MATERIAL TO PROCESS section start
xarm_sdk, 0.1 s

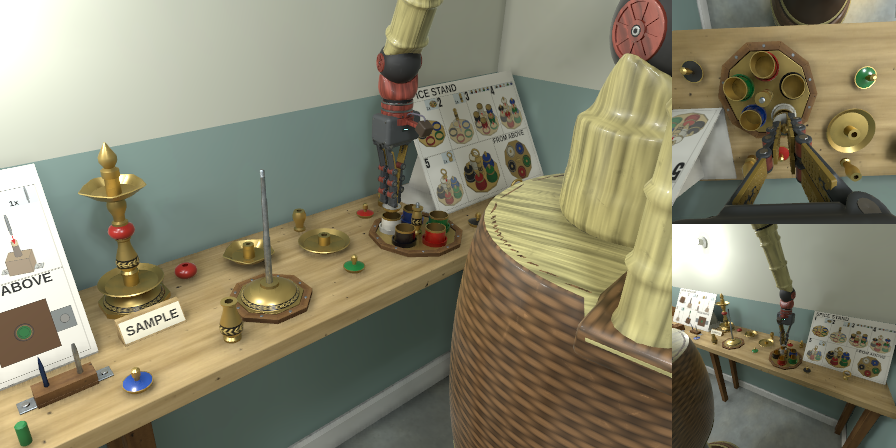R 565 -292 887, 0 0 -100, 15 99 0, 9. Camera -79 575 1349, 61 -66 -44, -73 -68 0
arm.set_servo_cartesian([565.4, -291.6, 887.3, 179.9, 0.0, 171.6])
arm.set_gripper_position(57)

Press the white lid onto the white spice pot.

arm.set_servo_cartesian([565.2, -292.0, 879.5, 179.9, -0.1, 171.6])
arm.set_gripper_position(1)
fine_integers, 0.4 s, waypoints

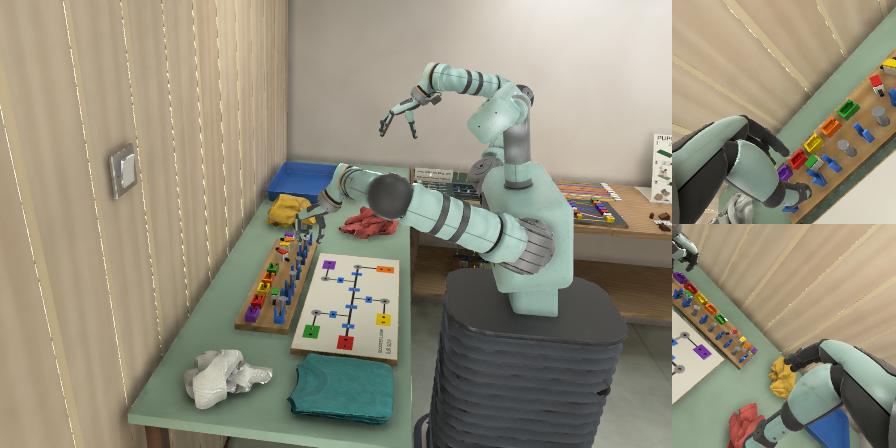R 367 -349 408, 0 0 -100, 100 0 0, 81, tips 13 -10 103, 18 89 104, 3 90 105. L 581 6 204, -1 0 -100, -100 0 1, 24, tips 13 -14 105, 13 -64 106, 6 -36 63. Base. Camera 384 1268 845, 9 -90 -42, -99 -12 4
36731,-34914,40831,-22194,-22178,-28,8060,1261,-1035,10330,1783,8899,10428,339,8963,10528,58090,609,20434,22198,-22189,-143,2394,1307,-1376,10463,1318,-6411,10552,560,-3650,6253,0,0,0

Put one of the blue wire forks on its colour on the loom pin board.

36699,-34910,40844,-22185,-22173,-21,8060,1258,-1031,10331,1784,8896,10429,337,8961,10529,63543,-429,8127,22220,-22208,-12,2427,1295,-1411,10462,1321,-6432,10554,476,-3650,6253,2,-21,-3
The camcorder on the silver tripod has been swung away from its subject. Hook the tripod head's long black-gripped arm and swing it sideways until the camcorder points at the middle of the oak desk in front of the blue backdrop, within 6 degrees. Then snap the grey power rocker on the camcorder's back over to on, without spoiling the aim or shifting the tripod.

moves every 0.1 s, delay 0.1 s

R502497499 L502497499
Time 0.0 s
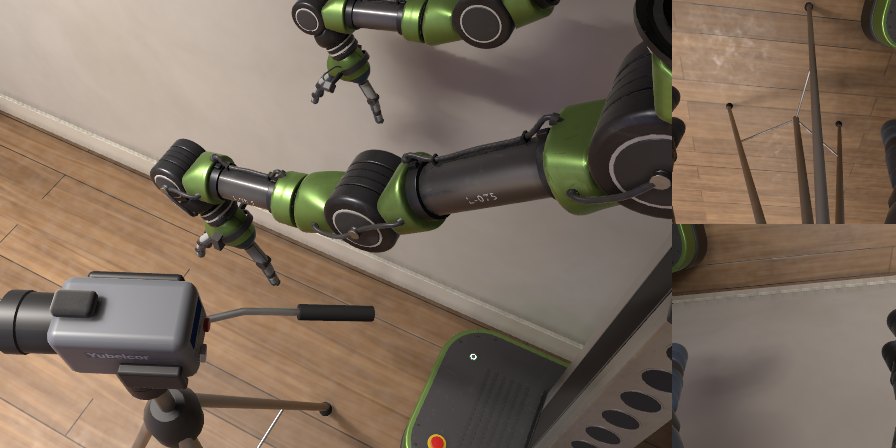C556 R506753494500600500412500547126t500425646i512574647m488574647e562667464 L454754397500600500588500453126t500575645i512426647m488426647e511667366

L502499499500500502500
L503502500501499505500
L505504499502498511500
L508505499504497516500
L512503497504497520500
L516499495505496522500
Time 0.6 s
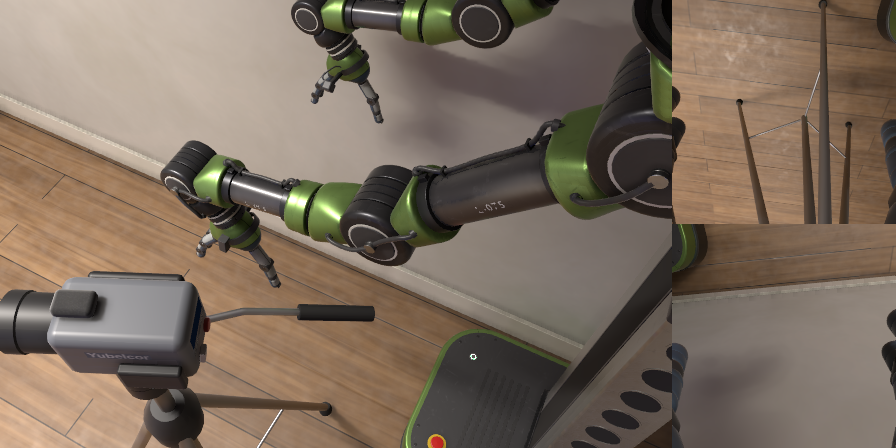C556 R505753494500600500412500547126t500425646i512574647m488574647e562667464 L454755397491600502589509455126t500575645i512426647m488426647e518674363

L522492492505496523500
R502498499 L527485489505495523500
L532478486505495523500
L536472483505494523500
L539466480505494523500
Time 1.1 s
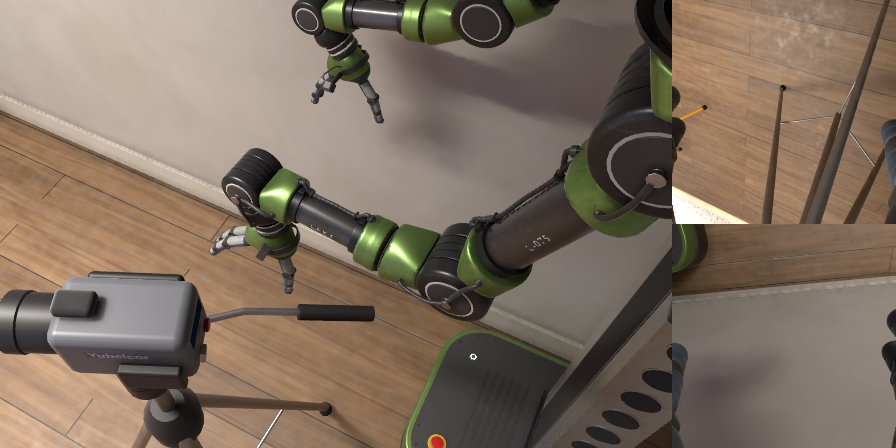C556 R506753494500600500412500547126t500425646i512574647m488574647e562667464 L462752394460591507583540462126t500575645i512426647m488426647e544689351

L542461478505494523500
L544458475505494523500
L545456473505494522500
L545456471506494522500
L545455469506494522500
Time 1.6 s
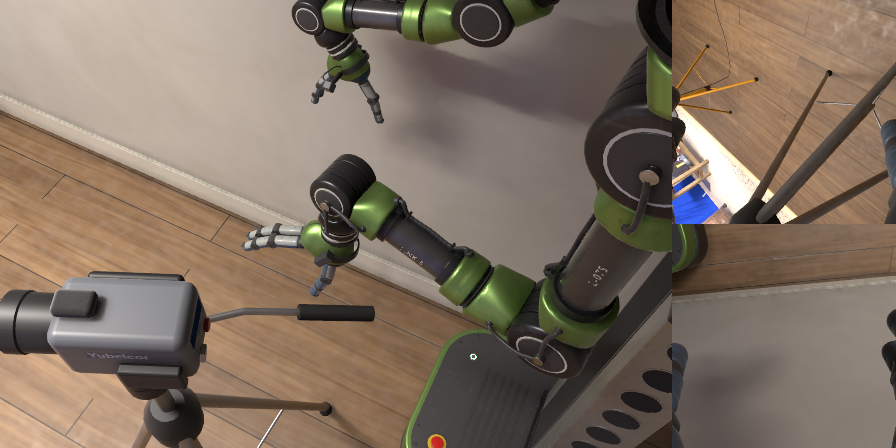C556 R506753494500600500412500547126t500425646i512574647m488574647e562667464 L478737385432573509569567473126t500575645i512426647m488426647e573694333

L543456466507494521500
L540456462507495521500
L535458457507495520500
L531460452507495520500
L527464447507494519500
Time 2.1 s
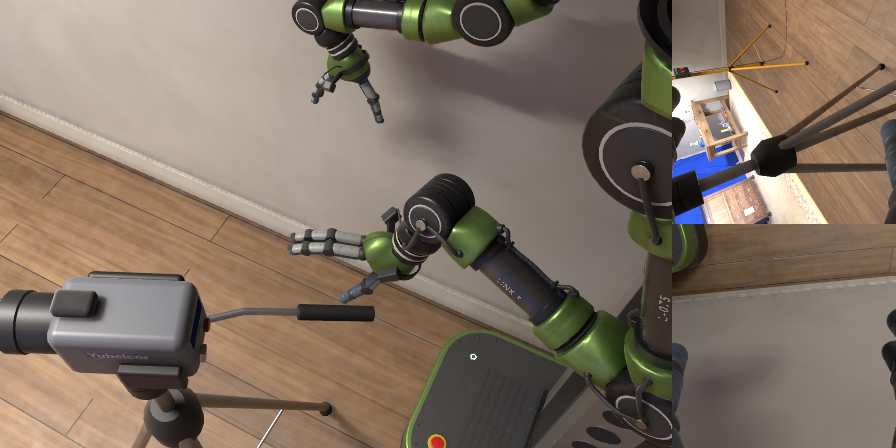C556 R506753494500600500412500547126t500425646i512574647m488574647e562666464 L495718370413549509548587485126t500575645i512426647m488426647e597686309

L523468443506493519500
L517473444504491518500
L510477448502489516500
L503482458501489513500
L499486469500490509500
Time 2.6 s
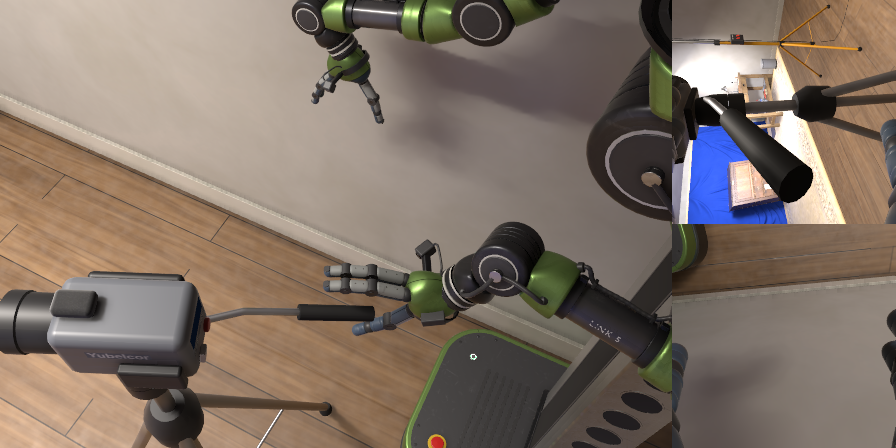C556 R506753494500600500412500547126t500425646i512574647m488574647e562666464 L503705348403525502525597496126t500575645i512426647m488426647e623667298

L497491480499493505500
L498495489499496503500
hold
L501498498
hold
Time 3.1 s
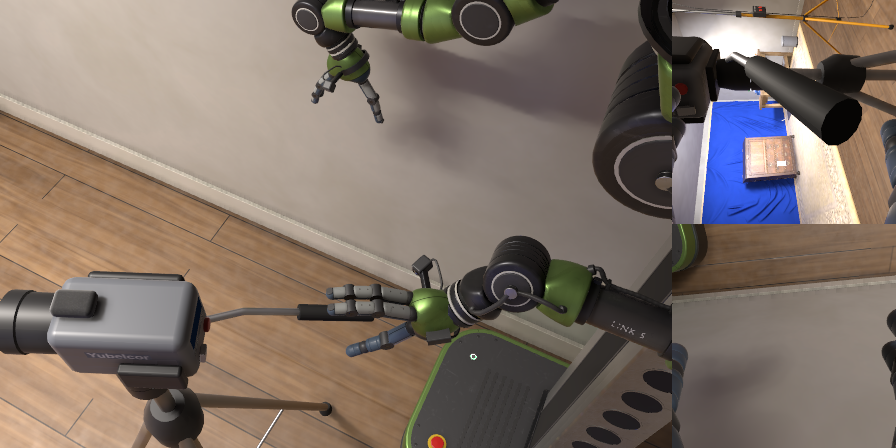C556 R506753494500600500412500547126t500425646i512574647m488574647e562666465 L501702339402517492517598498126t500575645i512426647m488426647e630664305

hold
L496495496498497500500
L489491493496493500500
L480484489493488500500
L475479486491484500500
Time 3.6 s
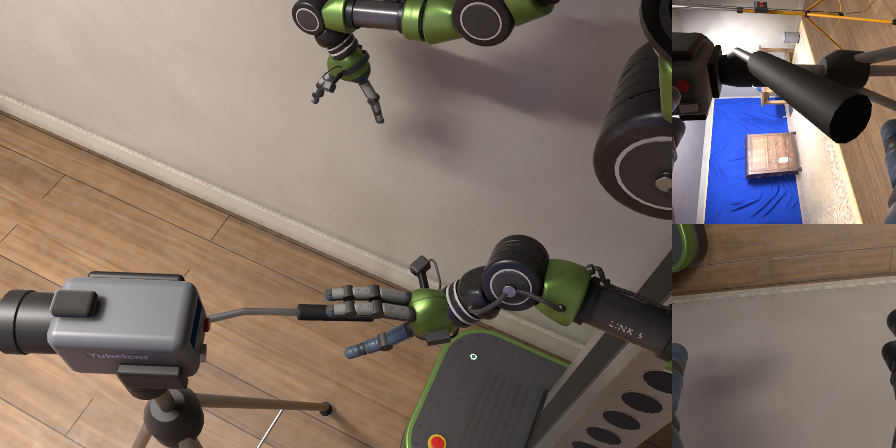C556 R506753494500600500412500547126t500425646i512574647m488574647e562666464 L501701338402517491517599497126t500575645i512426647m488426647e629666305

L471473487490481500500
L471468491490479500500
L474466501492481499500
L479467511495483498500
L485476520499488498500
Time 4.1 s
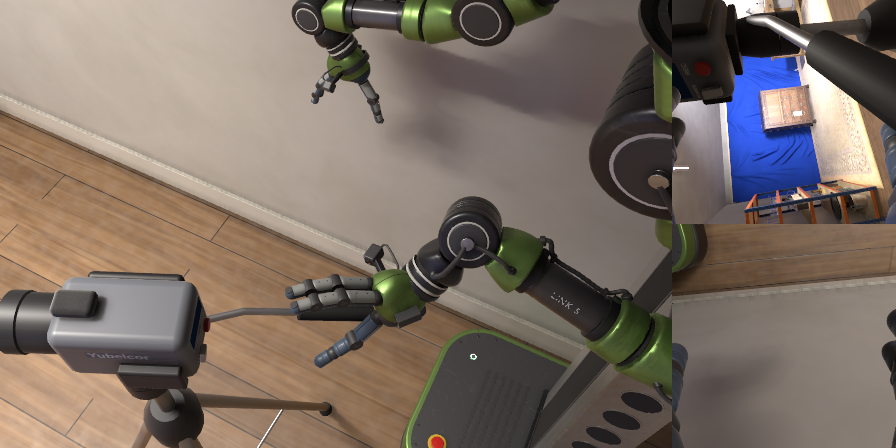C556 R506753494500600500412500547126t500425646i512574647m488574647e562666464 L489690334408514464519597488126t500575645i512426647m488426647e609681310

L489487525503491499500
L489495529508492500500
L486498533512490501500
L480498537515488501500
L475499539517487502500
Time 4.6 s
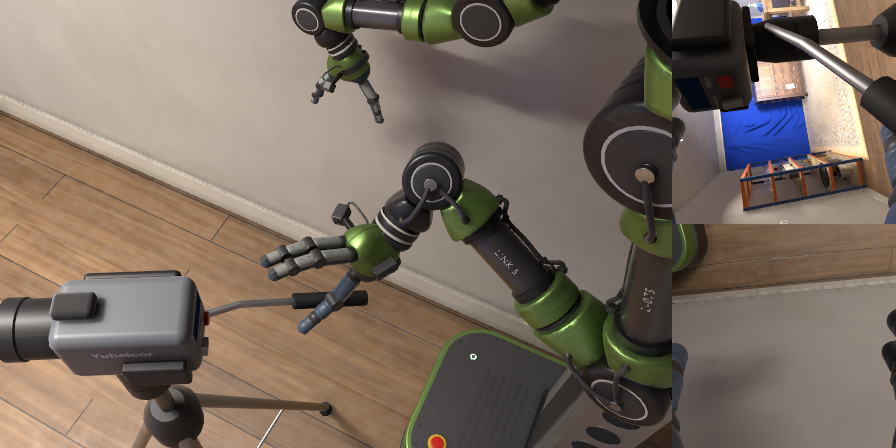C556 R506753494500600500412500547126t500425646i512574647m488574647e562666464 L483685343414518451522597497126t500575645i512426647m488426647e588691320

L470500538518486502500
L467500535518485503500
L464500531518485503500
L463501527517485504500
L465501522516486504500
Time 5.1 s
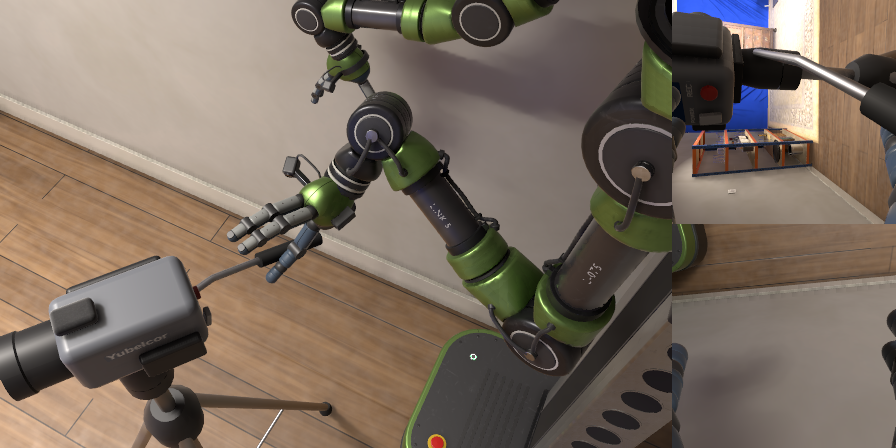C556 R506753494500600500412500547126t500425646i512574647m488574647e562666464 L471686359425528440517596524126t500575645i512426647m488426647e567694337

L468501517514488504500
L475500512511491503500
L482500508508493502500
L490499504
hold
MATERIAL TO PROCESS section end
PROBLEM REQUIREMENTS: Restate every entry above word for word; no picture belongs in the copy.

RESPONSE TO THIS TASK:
xarm_sdk, 0.1 s

R 565 -292 887, 0 0 -100, 15 99 0, 9. Camera -79 575 1349, 61 -66 -44, -73 -68 0
arm.set_servo_cartesian([565.4, -291.6, 887.3, 179.9, 0.0, 171.6])
arm.set_gripper_position(57)

Press the white lid onto the white spice pot.

arm.set_servo_cartesian([565.2, -292.0, 879.5, 179.9, -0.1, 171.6])
arm.set_gripper_position(1)
fine_integers, 0.4 s, waypoints

R 367 -349 408, 0 0 -100, 100 0 0, 81, tips 13 -10 103, 18 89 104, 3 90 105. L 581 6 204, -1 0 -100, -100 0 1, 24, tips 13 -14 105, 13 -64 106, 6 -36 63. Base. Camera 384 1268 845, 9 -90 -42, -99 -12 4
36731,-34914,40831,-22194,-22178,-28,8060,1261,-1035,10330,1783,8899,10428,339,8963,10528,58090,609,20434,22198,-22189,-143,2394,1307,-1376,10463,1318,-6411,10552,560,-3650,6253,0,0,0

Put one of the blue wire forks on its colour on the loom pin board.

36699,-34910,40844,-22185,-22173,-21,8060,1258,-1031,10331,1784,8896,10429,337,8961,10529,63543,-429,8127,22220,-22208,-12,2427,1295,-1411,10462,1321,-6432,10554,476,-3650,6253,2,-21,-3
The camcorder on the silver tripod has been swung away from its subject. Hook the tripod head's long black-gripped arm and swing it sideways until the camcorder points at the middle of the oak desk in front of the blue backdrop, within 6 degrees. Then snap the grey power rocker on the camcorder's back over to on, without spoiling the aim or shifting the tripod.

moves every 0.1 s, delay 0.1 s

R502497499 L502497499
Time 0.0 s
C556 R506753494500600500412500547126t500425646i512574647m488574647e562667464 L454754397500600500588500453126t500575645i512426647m488426647e511667366

L502499499500500502500
L503502500501499505500
L505504499502498511500
L508505499504497516500
L512503497504497520500
L516499495505496522500
Time 0.6 s
C556 R505753494500600500412500547126t500425646i512574647m488574647e562667464 L454755397491600502589509455126t500575645i512426647m488426647e518674363

L522492492505496523500
R502498499 L527485489505495523500
L532478486505495523500
L536472483505494523500
L539466480505494523500
Time 1.1 s
C556 R506753494500600500412500547126t500425646i512574647m488574647e562667464 L462752394460591507583540462126t500575645i512426647m488426647e544689351

L542461478505494523500
L544458475505494523500
L545456473505494522500
L545456471506494522500
L545455469506494522500
Time 1.6 s
C556 R506753494500600500412500547126t500425646i512574647m488574647e562667464 L478737385432573509569567473126t500575645i512426647m488426647e573694333

L543456466507494521500
L540456462507495521500
L535458457507495520500
L531460452507495520500
L527464447507494519500
Time 2.1 s
C556 R506753494500600500412500547126t500425646i512574647m488574647e562666464 L495718370413549509548587485126t500575645i512426647m488426647e597686309

L523468443506493519500
L517473444504491518500
L510477448502489516500
L503482458501489513500
L499486469500490509500
Time 2.6 s
C556 R506753494500600500412500547126t500425646i512574647m488574647e562666464 L503705348403525502525597496126t500575645i512426647m488426647e623667298

L497491480499493505500
L498495489499496503500
hold
L501498498
hold
Time 3.1 s
C556 R506753494500600500412500547126t500425646i512574647m488574647e562666465 L501702339402517492517598498126t500575645i512426647m488426647e630664305

hold
L496495496498497500500
L489491493496493500500
L480484489493488500500
L475479486491484500500
Time 3.6 s
C556 R506753494500600500412500547126t500425646i512574647m488574647e562666464 L501701338402517491517599497126t500575645i512426647m488426647e629666305

L471473487490481500500
L471468491490479500500
L474466501492481499500
L479467511495483498500
L485476520499488498500
Time 4.1 s
C556 R506753494500600500412500547126t500425646i512574647m488574647e562666464 L489690334408514464519597488126t500575645i512426647m488426647e609681310

L489487525503491499500
L489495529508492500500
L486498533512490501500
L480498537515488501500
L475499539517487502500
Time 4.6 s
C556 R506753494500600500412500547126t500425646i512574647m488574647e562666464 L483685343414518451522597497126t500575645i512426647m488426647e588691320

L470500538518486502500
L467500535518485503500
L464500531518485503500
L463501527517485504500
L465501522516486504500
Time 5.1 s
C556 R506753494500600500412500547126t500425646i512574647m488574647e562666464 L471686359425528440517596524126t500575645i512426647m488426647e567694337

L468501517514488504500
L475500512511491503500
L482500508508493502500
L490499504
hold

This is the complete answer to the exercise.